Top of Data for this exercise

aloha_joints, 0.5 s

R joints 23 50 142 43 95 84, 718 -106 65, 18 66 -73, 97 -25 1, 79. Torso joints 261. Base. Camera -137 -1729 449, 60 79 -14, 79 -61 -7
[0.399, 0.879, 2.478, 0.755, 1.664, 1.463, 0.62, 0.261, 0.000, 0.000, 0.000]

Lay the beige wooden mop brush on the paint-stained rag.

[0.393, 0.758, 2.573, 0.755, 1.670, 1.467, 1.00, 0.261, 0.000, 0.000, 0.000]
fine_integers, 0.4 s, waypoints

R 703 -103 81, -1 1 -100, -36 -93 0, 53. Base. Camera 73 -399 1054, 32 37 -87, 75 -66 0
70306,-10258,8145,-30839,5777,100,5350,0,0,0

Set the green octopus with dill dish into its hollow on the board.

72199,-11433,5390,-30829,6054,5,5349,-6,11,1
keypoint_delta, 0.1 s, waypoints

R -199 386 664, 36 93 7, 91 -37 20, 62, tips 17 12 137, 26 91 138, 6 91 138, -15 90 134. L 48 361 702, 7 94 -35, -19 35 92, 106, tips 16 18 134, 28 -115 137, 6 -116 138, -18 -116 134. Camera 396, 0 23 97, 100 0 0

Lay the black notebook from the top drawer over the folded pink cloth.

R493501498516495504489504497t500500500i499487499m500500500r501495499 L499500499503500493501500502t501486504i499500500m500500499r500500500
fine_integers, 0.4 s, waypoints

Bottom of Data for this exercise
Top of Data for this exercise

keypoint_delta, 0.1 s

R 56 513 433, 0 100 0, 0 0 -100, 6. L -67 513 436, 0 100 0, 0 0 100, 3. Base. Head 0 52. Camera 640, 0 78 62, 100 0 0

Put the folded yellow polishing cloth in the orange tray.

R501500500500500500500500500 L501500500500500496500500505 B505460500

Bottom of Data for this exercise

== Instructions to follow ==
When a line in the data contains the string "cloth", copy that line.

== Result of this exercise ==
Lay the black notebook from the top drawer over the folded pink cloth.
Put the folded yellow polishing cloth in the orange tray.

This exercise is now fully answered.